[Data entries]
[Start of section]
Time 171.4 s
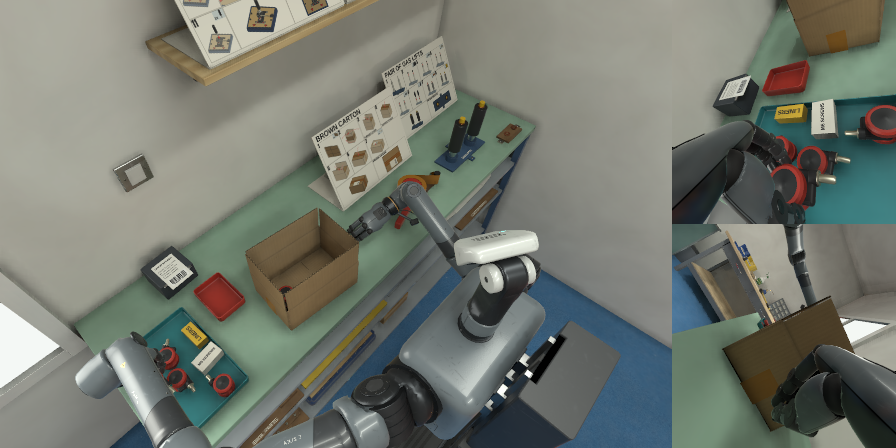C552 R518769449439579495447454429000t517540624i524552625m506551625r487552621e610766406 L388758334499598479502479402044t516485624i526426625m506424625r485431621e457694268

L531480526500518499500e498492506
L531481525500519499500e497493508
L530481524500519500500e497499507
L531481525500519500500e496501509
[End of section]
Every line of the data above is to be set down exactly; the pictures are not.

Time 171.4 s
C552 R518769449439579495447454429000t517540624i524552625m506551625r487552621e610766406 L388758334499598479502479402044t516485624i526426625m506424625r485431621e457694268

L531480526500518499500e498492506
L531481525500519499500e497493508
L530481524500519500500e497499507
L531481525500519500500e496501509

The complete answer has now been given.